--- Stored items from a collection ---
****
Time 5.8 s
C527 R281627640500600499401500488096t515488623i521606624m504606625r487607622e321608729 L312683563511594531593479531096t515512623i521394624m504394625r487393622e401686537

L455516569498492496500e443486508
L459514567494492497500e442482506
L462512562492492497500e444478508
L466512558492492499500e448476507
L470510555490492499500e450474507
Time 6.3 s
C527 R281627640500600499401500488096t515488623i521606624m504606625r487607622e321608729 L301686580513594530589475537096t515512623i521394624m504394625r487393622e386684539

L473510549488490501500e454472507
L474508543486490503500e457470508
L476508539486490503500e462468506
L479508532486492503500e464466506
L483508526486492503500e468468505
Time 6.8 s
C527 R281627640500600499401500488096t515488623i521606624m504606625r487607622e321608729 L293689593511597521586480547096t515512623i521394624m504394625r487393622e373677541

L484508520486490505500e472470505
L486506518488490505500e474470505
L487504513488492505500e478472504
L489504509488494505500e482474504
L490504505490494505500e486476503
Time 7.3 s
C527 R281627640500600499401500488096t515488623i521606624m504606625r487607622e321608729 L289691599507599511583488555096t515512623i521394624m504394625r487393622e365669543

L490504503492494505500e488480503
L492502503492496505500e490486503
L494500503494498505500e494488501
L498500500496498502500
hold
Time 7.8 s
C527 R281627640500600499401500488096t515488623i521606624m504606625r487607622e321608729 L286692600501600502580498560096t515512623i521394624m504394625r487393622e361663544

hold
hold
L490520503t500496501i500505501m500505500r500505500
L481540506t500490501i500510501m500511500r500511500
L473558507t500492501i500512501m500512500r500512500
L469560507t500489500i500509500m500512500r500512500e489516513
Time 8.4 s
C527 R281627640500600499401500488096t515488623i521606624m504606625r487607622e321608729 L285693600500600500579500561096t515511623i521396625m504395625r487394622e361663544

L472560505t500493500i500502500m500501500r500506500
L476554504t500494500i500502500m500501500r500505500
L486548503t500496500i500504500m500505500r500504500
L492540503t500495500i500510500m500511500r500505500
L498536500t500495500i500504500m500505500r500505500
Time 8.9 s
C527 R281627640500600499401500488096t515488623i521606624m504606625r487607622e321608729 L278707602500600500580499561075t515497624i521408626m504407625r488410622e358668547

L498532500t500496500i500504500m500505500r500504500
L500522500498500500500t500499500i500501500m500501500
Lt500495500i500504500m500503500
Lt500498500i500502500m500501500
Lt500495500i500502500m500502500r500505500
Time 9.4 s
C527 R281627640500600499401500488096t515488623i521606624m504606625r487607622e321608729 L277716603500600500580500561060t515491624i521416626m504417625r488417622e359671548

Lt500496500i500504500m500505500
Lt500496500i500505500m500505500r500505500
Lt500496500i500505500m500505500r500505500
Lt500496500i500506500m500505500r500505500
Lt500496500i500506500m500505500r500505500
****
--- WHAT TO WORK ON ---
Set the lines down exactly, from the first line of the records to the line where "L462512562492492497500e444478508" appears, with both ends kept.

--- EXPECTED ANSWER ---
Time 5.8 s
C527 R281627640500600499401500488096t515488623i521606624m504606625r487607622e321608729 L312683563511594531593479531096t515512623i521394624m504394625r487393622e401686537

L455516569498492496500e443486508
L459514567494492497500e442482506
L462512562492492497500e444478508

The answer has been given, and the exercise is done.